I asked Tracy if there were any ghosts in this historical building, and wasn't surprised when she said 'well actually'. I have a thing about sensing ghosts I must say and I had already noted something! A friendly ghost, Mrs Walsh, was the publican in the 1980s and apparently she still likes to hang out at the Settlers Arms and has a fondness of playing with keys! I would have loved to have said the 1880s but that would be a massive exaggeration!

Settlers Arms offers accommodation, dining and bar.


Settlers Arms was established in 1848. Originally located in Dowling Street, it was relocated to the present site in the 1853. Most of the bricks used were made by convicts. The ‘new’ part of the building, that is located closest to Lord Street, dates back to 1891. In 1901, Settlers Arms became The Courthouse Hotel and was known as such up until 2005 when it once again became, Settlers Arms.

45 Brown Street


I knew as soon as I stepped foot inside the Westwood Dungog Providores I would be spending more money! Yep, I stepped out with 4 pieces of smoked trout! I actually don't eat meat but I do eat fish and I love cheese! The Dungog Providores offers various local grass-fed beef, free-range pork and chicken and other specialities. Westwood Dungog Providores can also supply you with their own free-range smoked bacon and pork ribs.

Award-winning cheeses from Little Creek are available. The range includes flavoured cheddars, feta, labna and haloumi.

Definitely put the shop on your 'to visit' list.

261 Dowling Street


Hive and Gobbler was an eye-opener for me. I felt like I was stepping back into a time when weaving and knitting was part of daily living. I used to love knitting and I have never seen such a variety of beautiful craft products as showcased in this quaint store. Sustainability and support for buy-from-the-bush businesses and producers is a major focus for owners, Brownen and Michael.

I had a tour with Jade, who is one of the employees at Hive and Gobbler, and I have to say I'm beginning to want to pick up those knitting needles again! Check out the website for online ordering and if you are in the area, there are various courses to help you learn how to be creative.

211 Dowling Street


Dungog by Design is a collective of makers living and creating in the Shire. I had a chat with Liz and Gerdi, who gave me a rundown on what Dungog by Design is all about. Here you will find many beautiful handmade items including jewellery, photography, painting, sculpture, textiles and much more. This gallery is the perfect place to shop for that unique gift for someone or to treat yourself to something special. One stipulation, makers, must reside in the Dungog Shire.

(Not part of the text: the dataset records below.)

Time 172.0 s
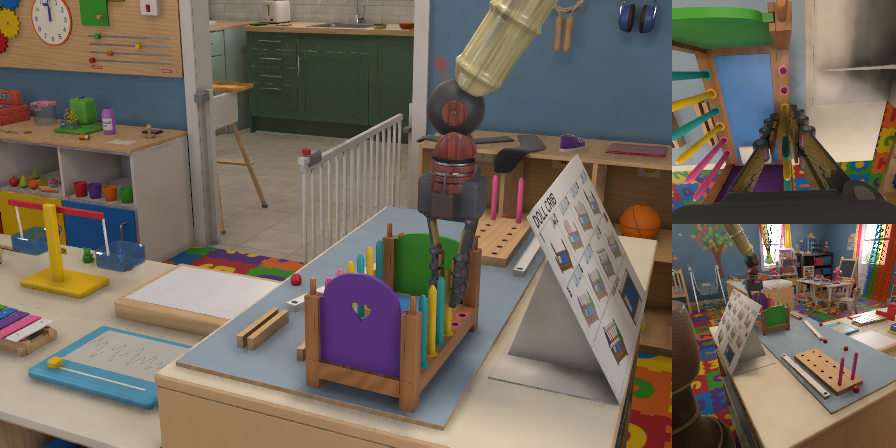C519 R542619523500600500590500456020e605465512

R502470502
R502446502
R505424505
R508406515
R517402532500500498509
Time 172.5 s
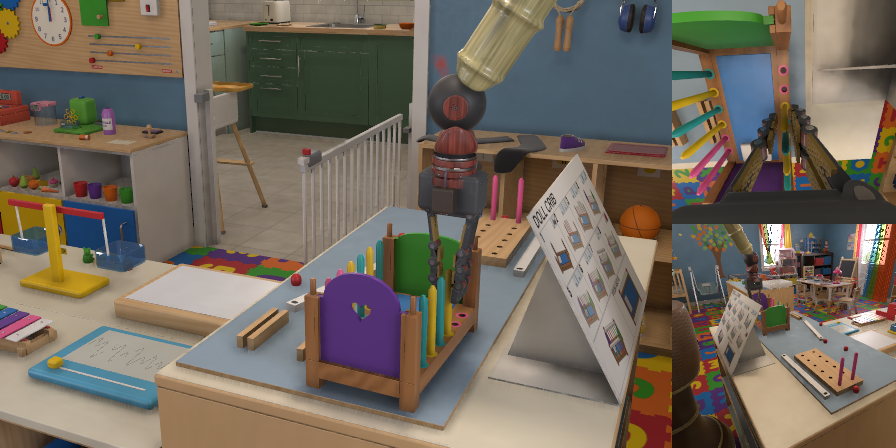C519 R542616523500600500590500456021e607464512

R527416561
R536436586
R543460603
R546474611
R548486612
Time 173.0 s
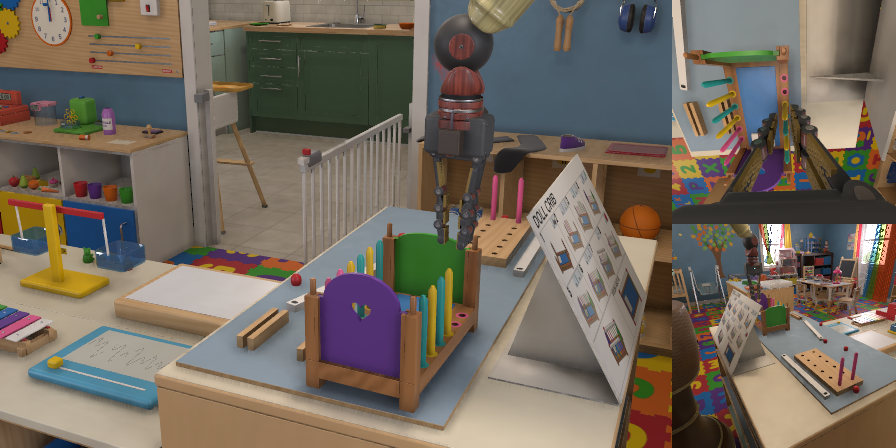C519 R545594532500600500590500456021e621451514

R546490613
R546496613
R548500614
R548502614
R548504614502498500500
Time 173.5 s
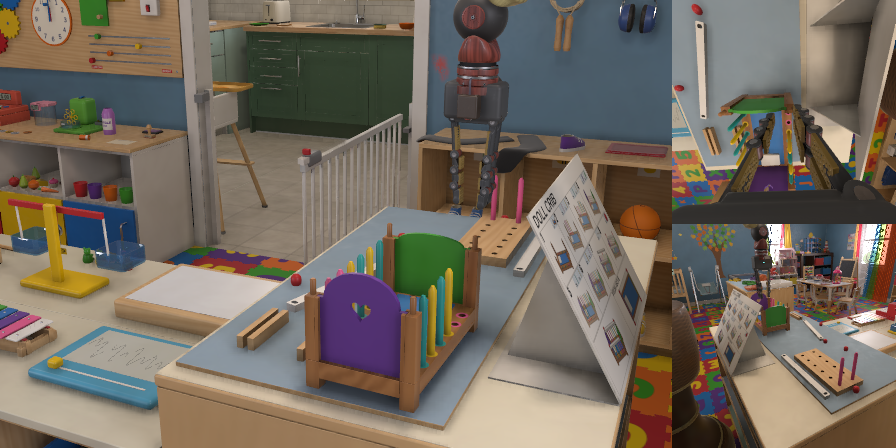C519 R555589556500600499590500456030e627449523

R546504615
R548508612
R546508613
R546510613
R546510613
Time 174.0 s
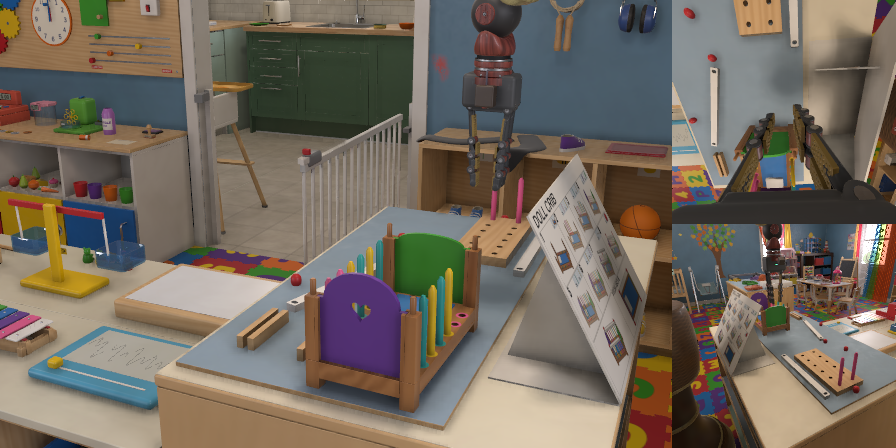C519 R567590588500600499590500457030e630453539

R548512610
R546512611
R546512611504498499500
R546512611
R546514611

224 Dowling Street, Dungog NSW

Dark liquor Dungog

Dark Liquor, operated by Matt Dark, has an excellent selection of wines, beers and spirits. It is an intriguing bottle shop with a great deal of car racing and rugby memorabilia.

2/119 Dowling Street

Tinshed Brewery Dungog

Tinshed Brewery is a locally owned and operated brew pub in the heart of town offering craft beer, terrific food and a relaxed atmosphere with dining outdoors overlooking Dowling Street and views of the surrounding hills.

The craft beers are all brewed onsite in the microbrewery using both Australian and European ingredients. The menu is created using local produce and a selection of local wines is also available.

109 Dowling Street

James theatre dungog

James Theatre is the oldest purpose-built cinema still operating in Australia and the building is magnificent. The theatre is a multi-purpose facility hosting films, live performances, dance and film classes. The venue is available for private functions, weddings, educational purposes and events. Visit the website to check out what's on.

6 Brown Street

There is much more to Dungog than I have shared here, I ran out of time so I have a great excuse to go back and discover more of the shops, cafes, and restaurants as well as spending some time in the Dungog Common.